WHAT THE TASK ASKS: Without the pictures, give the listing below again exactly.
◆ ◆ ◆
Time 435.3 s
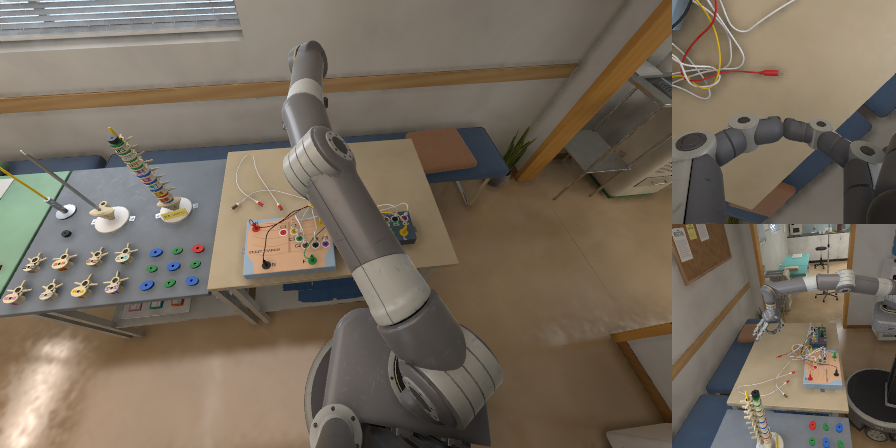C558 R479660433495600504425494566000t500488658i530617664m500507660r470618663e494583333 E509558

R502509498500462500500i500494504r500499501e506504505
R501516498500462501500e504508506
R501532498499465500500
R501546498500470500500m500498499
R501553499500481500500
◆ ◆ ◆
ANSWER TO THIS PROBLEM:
Time 435.3 s
C558 R479660433495600504425494566000t500488658i530617664m500507660r470618663e494583333 E509558

R502509498500462500500i500494504r500499501e506504505
R501516498500462501500e504508506
R501532498499465500500
R501546498500470500500m500498499
R501553499500481500500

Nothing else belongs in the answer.